Keywords

1 Introduction

Cloud computing is the latest paradigm which plays a significant role in the IT industry and the government sector. It provides various computing services over the Internet on the basis of pay-per-use, e.g., storage, server, services, etc. Cloud computing helps users to access database resources via the Internet from anywhere. Confidentiality of data can be maintained by storing the encrypted form of data. Cloud data security and efficient searching are becoming more important for the future development of cloud computing technology in government, industry, and business sectors. The cloud storage [1] offers plenty of new opportunities to cloud consumers. Cloud consumer enjoys powerful computation and storage capabilities offered by clouds and consumers also suffer from more complicated issues related to reliability, privacy-preserving and complex analysis problems of their cloud data, so it is difficult to obtain full reliability guarantee on the CSP.

In cloud storage, confidentiality of data can be maintained by storing the encrypted form of the data in the cloud. Encryption on data assures security but imposes issues in case of performing any operations on such data. These security issues lead to direct exposure of sensitive data to the adversary. Each time when it is necessary to apply any operations on cloud data, then decryption of encrypted data is required. Hence, it is required to apply operations directly on to encrypted data. But it is not practically operational on encrypted data [2]. By applying operations to partially encrypted data, make things practically operational.
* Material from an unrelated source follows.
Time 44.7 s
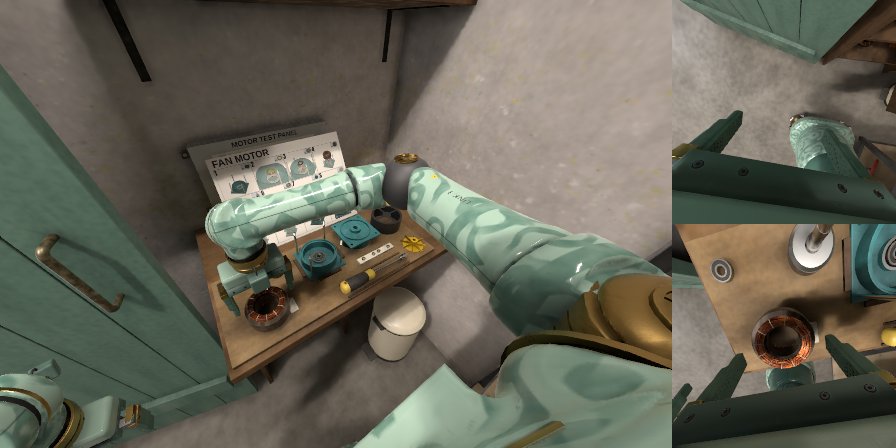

For making accurate and optimized searching, there are comparison and partition base searching and sorting techniques. Efficiency is one of the most important challenges in the cloud domain. Storage as a service efficiency is an important factor occur when to encrypt/decrypt the files and searches that files in the server side. Similarly, the privacy of data also plays a vital role in cloud computing. Server-side operations are most vulnerable to risk. There are so many trust issues between cloud service providers and the client in the cloud. Executing most of the operations in client-side helps to make data more secure and also avoid trust issues between the server and the client. Client-side encryption and decryption provide transfer security and data storage security in server. But clients are not rich with resources and not faster enough to execute large data at a faster rate. It is very important to do things efficiently on client-side. Searching time depends on how the data is stored in server-side and encryption/decryption time depends on how fast the cryptographic algorithm. The suggestion is to use searchable encryption to execute a keyword-based search directly on encrypted data to reduce the costly operation in cloud computing and efficient searching algorithm for optimized performance and QoS.
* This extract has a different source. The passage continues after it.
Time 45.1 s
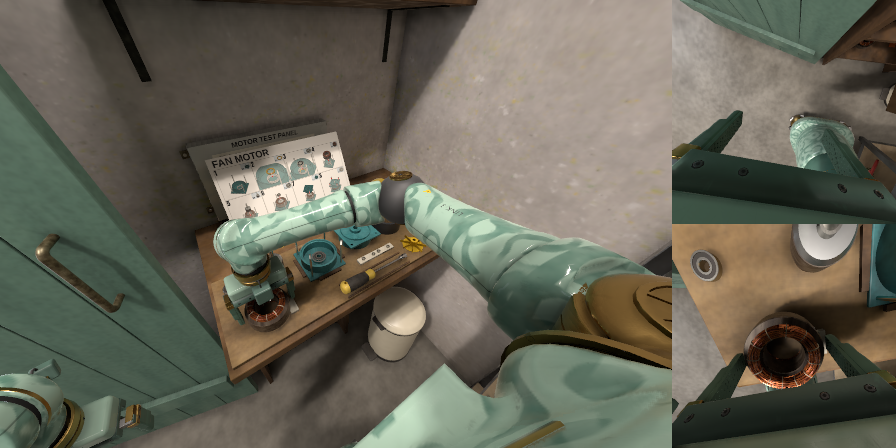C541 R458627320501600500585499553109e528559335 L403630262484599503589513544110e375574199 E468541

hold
As shown in Fig. 1, data owner stores their encrypted data to Cloud to achieve data protection but it is not a cost-efficient approach. Above approach has the main purpose to achieve efficient and time-saving encryption/decryption for privacy protection of sensitive data from a third party (CSPs) in the user side. Achieve efficient retrieval of documents containing the queried keyword in increasing network traffic with the help of index which is constructed and encrypted to search directly on encrypted formats and learn nothing from the encrypted index and encrypted documents.

Fig. 1
figure 1

Cloud architecture

The overall paper is organized as follows: Sect. 2 describes the recent study which shows what is already done in privacy protection and searching of data and how the motivations are arising about security, privacy protection, and performance efficiency. Section 3 shows the modified AES algorithm. Section 4 shows some approaches which are used to solve the research objective, and Sect. 5 shows the implementation and result analysis.

2 Recent Study

The cloud infrastructure is owned by single CSP or multiple-CSPs and provides different on-demand services like resource allocation, memory, storage, computation, etc. In cloud computing, availability of data gives rise to the vulnerabilities and unauthorized breaches to use sensitive data in cloud storage. Data security and privacy protection are one of the main factors of the user’s concerns about cloud technology. There are different approaches that make use of encryption techniques to achieve privacy in the cloud. The encryption system not only preserves the privacy of the file but also provides keyword search over encrypted data and high performance. Initially how to do keyword search over encrypted file effectively was arise in Song et al. [3]. Since then there are lots of work conducted in this field. In 2004, Bonech et al. [4] proposed public-key encryption with keyword searching (PEKS), which enables a way of checking the keywords in an email without learning any information about the email and keywords.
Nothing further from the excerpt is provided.